Забудь арифметику - ничего не счесть,
кроме потерь, их сумма всегда равна
нулю. Не впитывай ухом весть:
это - не твой народ, не твоя страна.
На каменном судоржье разных эпох
не пытайся слиться с историей, прильнув щекой
к монументальному, не восклицай: "мой бог!" -
он, такой же как ты, изгой.
Забудь вердикты судей подъездных врат:
фотография юности отцвела, потеряв лоск.
Напрасно шарить рукой, взбивая гладь
обыденного, напрасно морщинить мозг,
пытаясь понять шёпот вакуума. Но немота стола
говорит гораздо громче резины или свинца.

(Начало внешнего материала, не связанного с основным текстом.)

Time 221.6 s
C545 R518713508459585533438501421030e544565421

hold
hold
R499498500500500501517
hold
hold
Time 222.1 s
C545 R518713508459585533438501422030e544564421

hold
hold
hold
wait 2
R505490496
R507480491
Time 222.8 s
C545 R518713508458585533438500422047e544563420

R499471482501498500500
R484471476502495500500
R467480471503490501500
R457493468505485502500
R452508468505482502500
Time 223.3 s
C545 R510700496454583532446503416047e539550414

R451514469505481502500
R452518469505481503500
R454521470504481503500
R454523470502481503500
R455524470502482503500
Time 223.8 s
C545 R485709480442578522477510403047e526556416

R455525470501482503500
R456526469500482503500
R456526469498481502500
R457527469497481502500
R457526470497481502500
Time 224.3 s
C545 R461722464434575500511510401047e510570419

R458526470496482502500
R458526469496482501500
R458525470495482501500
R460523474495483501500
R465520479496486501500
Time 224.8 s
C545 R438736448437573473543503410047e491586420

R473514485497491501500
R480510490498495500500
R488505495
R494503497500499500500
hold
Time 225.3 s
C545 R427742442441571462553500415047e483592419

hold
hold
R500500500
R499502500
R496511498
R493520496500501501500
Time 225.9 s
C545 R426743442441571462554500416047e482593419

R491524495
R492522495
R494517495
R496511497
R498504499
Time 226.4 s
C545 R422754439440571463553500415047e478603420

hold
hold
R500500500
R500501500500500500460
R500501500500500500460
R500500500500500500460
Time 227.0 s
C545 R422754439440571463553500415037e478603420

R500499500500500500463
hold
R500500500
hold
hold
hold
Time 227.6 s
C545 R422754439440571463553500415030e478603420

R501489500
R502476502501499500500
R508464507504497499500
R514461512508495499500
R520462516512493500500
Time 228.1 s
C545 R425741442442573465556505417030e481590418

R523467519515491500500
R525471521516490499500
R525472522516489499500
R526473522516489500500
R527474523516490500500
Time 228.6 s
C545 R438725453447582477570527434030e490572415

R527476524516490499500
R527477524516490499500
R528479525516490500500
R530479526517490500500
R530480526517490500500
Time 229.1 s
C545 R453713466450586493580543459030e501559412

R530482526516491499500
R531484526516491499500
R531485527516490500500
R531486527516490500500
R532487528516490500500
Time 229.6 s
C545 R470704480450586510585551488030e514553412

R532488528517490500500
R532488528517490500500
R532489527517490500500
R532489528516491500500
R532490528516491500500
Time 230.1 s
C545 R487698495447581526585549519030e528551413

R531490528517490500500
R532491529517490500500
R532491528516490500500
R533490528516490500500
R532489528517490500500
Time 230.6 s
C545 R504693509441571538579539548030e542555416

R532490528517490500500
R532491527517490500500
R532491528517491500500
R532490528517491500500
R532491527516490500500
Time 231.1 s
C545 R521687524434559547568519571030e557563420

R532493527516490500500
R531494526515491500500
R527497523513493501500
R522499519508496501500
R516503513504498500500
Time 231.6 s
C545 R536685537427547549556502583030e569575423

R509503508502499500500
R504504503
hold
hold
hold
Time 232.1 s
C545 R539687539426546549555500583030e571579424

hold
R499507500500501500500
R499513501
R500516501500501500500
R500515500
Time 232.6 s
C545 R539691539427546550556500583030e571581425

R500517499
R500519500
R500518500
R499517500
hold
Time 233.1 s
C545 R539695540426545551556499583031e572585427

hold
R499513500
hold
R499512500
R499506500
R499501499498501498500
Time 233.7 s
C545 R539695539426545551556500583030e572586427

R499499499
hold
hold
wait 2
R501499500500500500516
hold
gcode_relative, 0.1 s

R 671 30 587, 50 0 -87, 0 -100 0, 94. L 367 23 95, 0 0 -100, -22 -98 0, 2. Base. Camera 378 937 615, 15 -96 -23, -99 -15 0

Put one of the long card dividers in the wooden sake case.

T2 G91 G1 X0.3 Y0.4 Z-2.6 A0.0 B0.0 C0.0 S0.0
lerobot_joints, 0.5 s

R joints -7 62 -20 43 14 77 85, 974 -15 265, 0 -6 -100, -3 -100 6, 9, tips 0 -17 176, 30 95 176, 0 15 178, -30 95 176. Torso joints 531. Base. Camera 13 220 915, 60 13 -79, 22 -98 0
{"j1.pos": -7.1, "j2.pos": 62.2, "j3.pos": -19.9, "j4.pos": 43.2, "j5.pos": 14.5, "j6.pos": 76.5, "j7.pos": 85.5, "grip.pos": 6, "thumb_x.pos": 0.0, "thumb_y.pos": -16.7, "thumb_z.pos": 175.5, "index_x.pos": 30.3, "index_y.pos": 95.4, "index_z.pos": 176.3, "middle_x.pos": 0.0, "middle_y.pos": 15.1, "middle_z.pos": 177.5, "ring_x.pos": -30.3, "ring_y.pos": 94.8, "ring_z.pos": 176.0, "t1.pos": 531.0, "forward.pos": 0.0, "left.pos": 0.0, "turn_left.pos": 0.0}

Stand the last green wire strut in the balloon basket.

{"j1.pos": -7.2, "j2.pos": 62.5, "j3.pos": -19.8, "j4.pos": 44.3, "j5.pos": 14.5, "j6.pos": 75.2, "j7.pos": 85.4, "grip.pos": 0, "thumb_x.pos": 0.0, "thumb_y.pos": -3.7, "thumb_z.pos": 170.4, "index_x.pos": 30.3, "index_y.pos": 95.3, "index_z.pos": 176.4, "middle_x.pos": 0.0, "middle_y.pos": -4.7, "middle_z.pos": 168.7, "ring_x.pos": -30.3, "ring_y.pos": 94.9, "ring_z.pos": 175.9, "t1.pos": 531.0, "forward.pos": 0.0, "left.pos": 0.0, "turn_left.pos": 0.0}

Забудь полуправду жизни, - она постоянно лгала,
что будет что-то ещё, помимо конца.
2 апреля 2000 г.
Диалог на фоне молчания
Мы с тобой говорим на разных языках:
я - на языке времени, ты - пространств.
Красота ландшафта застыла в твоих глазах,
у меня - недоверие к блеску убранств
Флоры с Фауной, Купидона с царём
преисподней - Аида, и прочая, и прочая.
Ты отдал свою речь в долгосрочный наём
многословию жизни, я - многоточию.
Любое слово, ровным счётом, ничто
на фоне молчания, любой жест - не искренен
актёра в отсутствие зрителя, даже в самом простом
он - предосудителен.
В этой игре в некое подражание ей же
остаётся место лишь для совместного отчаянья:
ты и я - только длинные паузы между
словами богов в диалоге на фоне молчания.
2000, апрель, 4-ое
* * *
Я тихо, как проклятье, прошепчу,
гортань свернув в попытке умолчанья:
не столько видеть я тебя хочу,
как сам момент венчанья
и не на царствие, и не на брак,
на жизнь, что пополам с извёсткой смерти,
куда вплетён узор тенистый бра
и Шостакович с Верди.
Раздвину комнатный покой рукой,
и волны сновидений поднимая,
нарушу, может быть, далёкий твой покой,
тебя уже не принимая;
ты помнишь, вечер тёплым был,
асфальт чурался зелени, и губы извивались
при поцелуях, южный город плыл
в закате молодильном раздеваясь
до наготы холодных звёзд, до пустоты
часов отлива тел, - она отчасти наполнялась нами...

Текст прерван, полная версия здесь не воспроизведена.